If you are using OVH’s Managed Databases service, they provide built-in monitoring dashboards and alerting capabilities. Ensure you configure these to your needs. Key metrics to watch include:

CPU Usage
Memory Usage
Disk Usage
Network Traffic
Replication Lag (if applicable)
Connection Count

For custom monitoring beyond what OVH provides, you’ll typically need to install agents or run external checks against the database endpoints. OVH often provides access to the underlying host or allows SSH access for custom configurations.

Network Monitoring

Monitor network latency and packet loss between your application servers and the PostgreSQL cluster. Tools like `ping`, `mtr`, and `tcpdump` can be useful for diagnostics. For continuous monitoring, consider using external network monitoring services or agents that periodically probe connectivity and performance.

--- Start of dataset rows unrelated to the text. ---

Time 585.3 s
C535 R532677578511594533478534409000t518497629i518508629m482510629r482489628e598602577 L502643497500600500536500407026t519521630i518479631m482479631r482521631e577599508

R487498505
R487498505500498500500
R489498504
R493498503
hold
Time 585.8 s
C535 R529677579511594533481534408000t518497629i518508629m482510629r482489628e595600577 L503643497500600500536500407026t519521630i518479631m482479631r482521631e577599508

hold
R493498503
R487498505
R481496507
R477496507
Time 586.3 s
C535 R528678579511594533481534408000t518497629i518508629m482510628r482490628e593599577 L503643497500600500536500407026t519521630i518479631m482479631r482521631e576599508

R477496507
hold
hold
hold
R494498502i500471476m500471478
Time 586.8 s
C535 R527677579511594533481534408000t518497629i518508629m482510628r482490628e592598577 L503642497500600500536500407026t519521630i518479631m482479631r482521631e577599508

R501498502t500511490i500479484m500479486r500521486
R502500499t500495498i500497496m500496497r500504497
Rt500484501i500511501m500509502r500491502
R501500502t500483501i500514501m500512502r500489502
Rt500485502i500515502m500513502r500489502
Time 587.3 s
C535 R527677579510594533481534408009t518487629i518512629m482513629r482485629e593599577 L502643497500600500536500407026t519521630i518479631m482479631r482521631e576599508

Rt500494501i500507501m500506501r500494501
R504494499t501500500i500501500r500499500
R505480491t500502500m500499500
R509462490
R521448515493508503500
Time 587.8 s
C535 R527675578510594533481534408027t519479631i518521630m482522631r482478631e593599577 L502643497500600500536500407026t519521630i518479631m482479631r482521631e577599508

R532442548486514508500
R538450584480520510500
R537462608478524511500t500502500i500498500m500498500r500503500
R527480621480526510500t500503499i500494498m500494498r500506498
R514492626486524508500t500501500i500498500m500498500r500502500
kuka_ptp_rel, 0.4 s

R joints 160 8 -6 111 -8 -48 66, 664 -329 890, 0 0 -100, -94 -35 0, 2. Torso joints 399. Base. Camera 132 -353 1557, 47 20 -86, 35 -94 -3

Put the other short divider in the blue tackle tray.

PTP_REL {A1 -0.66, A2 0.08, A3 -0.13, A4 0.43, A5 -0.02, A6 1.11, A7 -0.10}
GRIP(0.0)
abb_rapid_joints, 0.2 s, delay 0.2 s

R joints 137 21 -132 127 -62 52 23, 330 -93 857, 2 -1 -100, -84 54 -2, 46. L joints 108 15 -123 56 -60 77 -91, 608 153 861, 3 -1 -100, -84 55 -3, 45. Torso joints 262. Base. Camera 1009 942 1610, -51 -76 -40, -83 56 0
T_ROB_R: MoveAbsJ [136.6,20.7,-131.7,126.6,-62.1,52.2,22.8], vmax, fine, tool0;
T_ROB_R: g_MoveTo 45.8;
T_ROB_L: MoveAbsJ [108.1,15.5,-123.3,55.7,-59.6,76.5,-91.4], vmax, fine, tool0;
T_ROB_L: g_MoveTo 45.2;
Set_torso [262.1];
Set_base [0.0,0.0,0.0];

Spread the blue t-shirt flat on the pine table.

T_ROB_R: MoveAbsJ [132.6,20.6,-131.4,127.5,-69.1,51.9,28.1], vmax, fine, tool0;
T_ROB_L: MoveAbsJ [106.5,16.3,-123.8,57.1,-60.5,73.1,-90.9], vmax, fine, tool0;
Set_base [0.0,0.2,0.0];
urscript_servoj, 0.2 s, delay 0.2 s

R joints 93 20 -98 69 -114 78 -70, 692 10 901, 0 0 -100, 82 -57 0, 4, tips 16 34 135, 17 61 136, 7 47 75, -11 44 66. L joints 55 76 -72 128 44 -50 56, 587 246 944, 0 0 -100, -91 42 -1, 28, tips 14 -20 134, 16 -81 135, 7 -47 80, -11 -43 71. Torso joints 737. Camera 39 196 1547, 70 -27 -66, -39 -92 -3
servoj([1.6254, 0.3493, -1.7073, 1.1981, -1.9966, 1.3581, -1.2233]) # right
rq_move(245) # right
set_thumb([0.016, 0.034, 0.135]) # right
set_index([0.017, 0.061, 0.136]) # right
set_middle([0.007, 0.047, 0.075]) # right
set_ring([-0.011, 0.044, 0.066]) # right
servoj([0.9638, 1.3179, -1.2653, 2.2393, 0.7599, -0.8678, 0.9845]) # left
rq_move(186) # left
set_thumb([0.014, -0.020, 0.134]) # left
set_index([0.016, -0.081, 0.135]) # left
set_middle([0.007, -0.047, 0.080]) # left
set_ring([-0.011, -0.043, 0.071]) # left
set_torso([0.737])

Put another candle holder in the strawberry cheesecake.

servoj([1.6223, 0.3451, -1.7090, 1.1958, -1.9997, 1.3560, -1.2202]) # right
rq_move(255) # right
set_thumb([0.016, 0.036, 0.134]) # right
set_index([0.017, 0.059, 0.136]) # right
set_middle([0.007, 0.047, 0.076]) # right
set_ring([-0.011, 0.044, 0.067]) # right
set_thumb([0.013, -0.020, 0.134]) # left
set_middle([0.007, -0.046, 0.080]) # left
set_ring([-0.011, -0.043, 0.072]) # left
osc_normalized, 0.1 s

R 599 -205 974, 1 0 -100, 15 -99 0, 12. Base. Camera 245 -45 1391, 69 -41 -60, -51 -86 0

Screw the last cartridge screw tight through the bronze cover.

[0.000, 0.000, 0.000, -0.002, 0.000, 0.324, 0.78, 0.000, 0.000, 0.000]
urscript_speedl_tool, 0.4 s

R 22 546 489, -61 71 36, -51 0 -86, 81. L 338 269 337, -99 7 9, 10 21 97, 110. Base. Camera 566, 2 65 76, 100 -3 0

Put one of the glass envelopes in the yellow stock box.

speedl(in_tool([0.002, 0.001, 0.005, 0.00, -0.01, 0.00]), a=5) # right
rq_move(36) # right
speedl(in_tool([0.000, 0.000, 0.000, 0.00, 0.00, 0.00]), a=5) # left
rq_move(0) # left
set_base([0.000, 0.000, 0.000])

Centralized Monitoring Stack

To effectively manage monitoring across your PHP applications and PostgreSQL clusters, a centralized stack is crucial. A common and powerful stack includes:

Prometheus: For time-series metrics collection. Use exporters like `postgres_exporter` for PostgreSQL and application-specific exporters or client libraries for PHP.
Grafana: For visualization and dashboarding. Create dashboards to display key metrics from Prometheus.
Alertmanager: For handling alerts generated by Prometheus, deduplicating, grouping, and routing them to appropriate notification channels (email, Slack, PagerDuty).
ELK Stack (Elasticsearch, Logstash, Kibana) or Graylog: For centralized log management and analysis.

Setting up this stack on OVH Public Cloud instances (e.g., using Docker containers) provides a robust and scalable monitoring solution. Ensure your Prometheus server can reach your PostgreSQL instances (and vice-versa for exporters) and that your application servers can send logs to your log aggregation system.